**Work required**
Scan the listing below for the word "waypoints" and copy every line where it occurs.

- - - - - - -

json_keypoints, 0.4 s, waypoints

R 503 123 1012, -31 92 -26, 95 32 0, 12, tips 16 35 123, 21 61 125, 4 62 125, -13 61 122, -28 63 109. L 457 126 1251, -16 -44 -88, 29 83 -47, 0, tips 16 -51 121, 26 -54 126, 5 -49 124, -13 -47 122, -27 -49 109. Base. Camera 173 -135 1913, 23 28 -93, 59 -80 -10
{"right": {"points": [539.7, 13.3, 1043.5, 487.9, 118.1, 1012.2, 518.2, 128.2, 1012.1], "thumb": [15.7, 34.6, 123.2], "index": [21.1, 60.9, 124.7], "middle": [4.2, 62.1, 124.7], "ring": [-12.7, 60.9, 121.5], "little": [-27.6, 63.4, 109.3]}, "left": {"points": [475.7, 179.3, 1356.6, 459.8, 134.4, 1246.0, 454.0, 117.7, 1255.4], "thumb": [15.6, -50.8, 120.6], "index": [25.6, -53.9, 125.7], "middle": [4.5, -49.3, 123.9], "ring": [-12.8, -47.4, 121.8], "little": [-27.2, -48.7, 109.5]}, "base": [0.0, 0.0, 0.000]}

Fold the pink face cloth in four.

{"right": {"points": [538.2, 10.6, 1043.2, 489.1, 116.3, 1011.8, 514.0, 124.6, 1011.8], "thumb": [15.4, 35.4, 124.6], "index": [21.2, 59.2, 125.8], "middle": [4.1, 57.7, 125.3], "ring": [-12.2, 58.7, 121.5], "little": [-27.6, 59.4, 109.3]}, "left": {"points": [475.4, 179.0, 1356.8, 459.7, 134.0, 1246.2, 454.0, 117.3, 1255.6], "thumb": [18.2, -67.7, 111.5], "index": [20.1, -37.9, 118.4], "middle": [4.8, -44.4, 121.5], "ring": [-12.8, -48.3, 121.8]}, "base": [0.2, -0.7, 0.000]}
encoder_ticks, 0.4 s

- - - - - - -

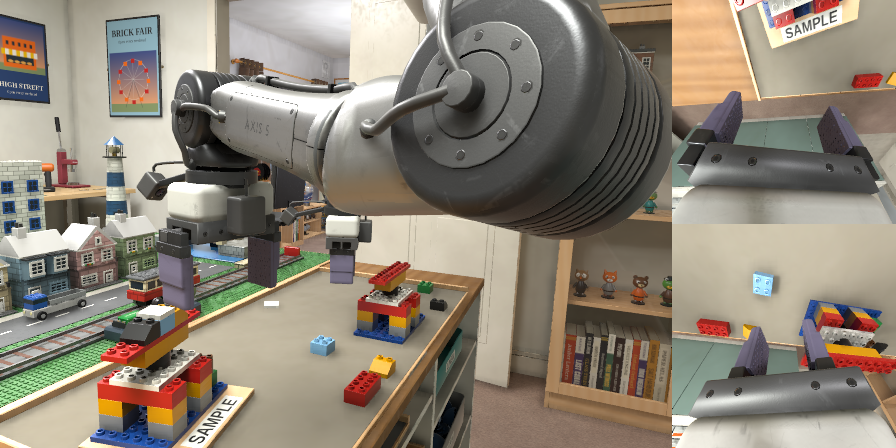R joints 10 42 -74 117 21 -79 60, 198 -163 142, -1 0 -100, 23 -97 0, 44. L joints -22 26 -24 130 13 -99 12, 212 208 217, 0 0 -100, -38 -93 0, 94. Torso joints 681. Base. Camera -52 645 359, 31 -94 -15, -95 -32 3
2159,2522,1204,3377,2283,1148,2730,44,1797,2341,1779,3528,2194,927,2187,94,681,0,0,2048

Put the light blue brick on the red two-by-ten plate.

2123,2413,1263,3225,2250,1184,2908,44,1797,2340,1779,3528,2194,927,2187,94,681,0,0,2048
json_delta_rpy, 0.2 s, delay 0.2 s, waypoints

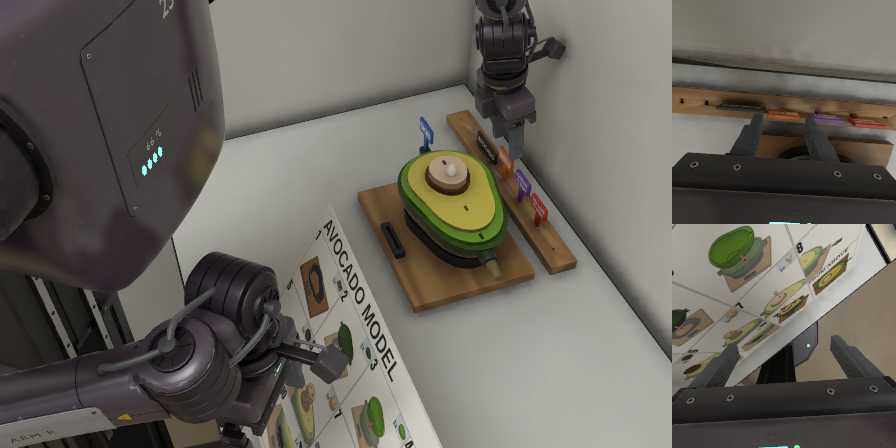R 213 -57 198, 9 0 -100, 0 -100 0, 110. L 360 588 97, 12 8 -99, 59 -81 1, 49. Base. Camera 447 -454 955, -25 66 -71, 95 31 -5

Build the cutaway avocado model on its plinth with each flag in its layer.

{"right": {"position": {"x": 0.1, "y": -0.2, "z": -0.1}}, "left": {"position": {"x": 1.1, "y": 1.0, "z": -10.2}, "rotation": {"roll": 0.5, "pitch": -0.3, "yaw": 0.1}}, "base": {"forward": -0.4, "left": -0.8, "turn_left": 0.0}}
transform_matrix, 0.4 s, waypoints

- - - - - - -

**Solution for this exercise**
json_keypoints, 0.4 s, waypoints
json_delta_rpy, 0.2 s, delay 0.2 s, waypoints
transform_matrix, 0.4 s, waypoints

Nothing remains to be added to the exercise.